From memory, i think idea is that you get from level 1 to level 2 after first session, 2-3 after session third session and for players that aren't complete beginners, you start at lv 3. Even taking that into consideration and average level up after 3-4 sessions, that's 12-16 or 15-19 sessions to get from 3-7lv or 1-7lv. With weekly sessions, 3-5 months of real time, if you play absolutely every weekend. Depending on timing and real world obligations, that can easily stretch to double that (6-10) months. Looking at my group for example, July and August are months people take summer vacations ( 3 weeks usually), with 5 of us in group, half of group is usually in July at sea with family, half of group is in August. 6 weeks of not playing. Then in September school starts, so last week of August and first of September is out. We are now at 8 weeks without session. That's 2 months of no play that's added to campaign length.

Yes, D&D is framed with levels 1-20. But not all campaigns need to start at 1 and go to 20. Wanna play tier 3-4? Start with late tier 2 or early tier 3 characters. If someone asked me how to make campaign that gets to level 20, first advice would be - start at levels 12-14. Thats 6-8 level ups, or 18-24 sessions, something that's doable in a year. Most campaign fizzle out due to passing of time and people getting bored of playing same character for too long.
 


There was a mechanical point to them. Let's say you have a campaign starting at 18th level.
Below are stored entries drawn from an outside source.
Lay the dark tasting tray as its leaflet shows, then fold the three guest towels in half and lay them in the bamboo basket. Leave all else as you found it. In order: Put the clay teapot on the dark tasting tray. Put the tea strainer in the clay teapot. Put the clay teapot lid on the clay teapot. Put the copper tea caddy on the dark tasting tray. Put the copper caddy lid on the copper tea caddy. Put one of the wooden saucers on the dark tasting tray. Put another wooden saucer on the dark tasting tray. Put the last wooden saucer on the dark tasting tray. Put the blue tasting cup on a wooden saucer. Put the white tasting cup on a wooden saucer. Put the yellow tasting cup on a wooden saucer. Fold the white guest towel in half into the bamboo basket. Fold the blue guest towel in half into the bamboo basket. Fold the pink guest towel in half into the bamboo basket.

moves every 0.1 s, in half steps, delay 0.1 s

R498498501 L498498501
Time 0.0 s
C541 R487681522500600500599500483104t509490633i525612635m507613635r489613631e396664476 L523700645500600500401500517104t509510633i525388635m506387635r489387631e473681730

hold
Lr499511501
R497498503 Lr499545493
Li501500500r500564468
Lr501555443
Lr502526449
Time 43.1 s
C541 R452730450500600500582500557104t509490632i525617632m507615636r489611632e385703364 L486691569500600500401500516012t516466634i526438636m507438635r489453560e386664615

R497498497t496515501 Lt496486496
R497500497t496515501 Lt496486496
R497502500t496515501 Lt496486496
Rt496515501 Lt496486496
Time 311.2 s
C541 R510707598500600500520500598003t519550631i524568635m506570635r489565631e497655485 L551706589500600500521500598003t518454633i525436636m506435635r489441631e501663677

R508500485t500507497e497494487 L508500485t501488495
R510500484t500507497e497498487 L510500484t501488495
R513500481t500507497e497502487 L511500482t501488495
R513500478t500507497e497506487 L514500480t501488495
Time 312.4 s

One player shows up with a druid. Another shows up with a CW Samurai. The third player brings a Warblade. The Samurai character is going to have absolutely nothing that he's good at compared to the rest of the party.
Depends on the players. Are they power gamers or just there to have fun. I think in just a regular game of players who don't spend a lot of time online checking builds, that samurai player would be doing fine and the group would be having fun.
 

When a player creates a character, they likely have some core idea of who the character is/will be, or what the player wants to do with them. Maybe it is a matter of tactical powers, or theme, or exploring personality, or whatever. And, yes, it is great to play through a period of growth into that concept.
As a DM, I have a similar issue. When I come up with a campaign, I typically have an end game in mind, and the vast majority of the scenarios I run are taking the group towards that end. I might have a few filler adventures now and then, but for the most part it's just full steam ahead. Once we get to that end, we're done. Could I come up with another campaign idea? Sure, but by then I'm probably wanting to play something other than D&D.
 

As a DM, I have a similar issue. When I come up with a campaign, I typically have an end game in mind, and the vast majority of the scenarios I run are taking the group towards that end. I might have a few filler adventures now and then, but for the most part it's just full steam ahead. Once we get to that end, we're done. Could I come up with another campaign idea? Sure, but by then I'm probably wanting to play something other than D&D.
You sound more organised than me, I'll often start a campaign with little to no idea as to where it will lead. The last one I ran (quite some time ago now) had events that would unfold that players could get into or ignore as they wished. First few adventures led into something that was more of a story arc with the big bad being some throwaway character that was there, in the background, then suddenly he ended up with a grand scheme to thwart. We did finish that arc and then stop playing, but it had more to do with life at the time, getting your gaming group together can sometimes be like herding cats. We were gonna play something on the anniversary of us getting together which got pushed out a week, then 3 then over a month. The reasons for not being able to play were fair, so no complaints there, but sort of lost interest in trying.
 

I'm not entirely sure what you're asking here. I guess the basic answer for me is good players who want to play the game, and are interested in the world at large.

How you answered was great; mainly, was curious to see if there were any factors beyond the game, that that you felt constructively helped with ensuring the different campaigns went on for as long as it did.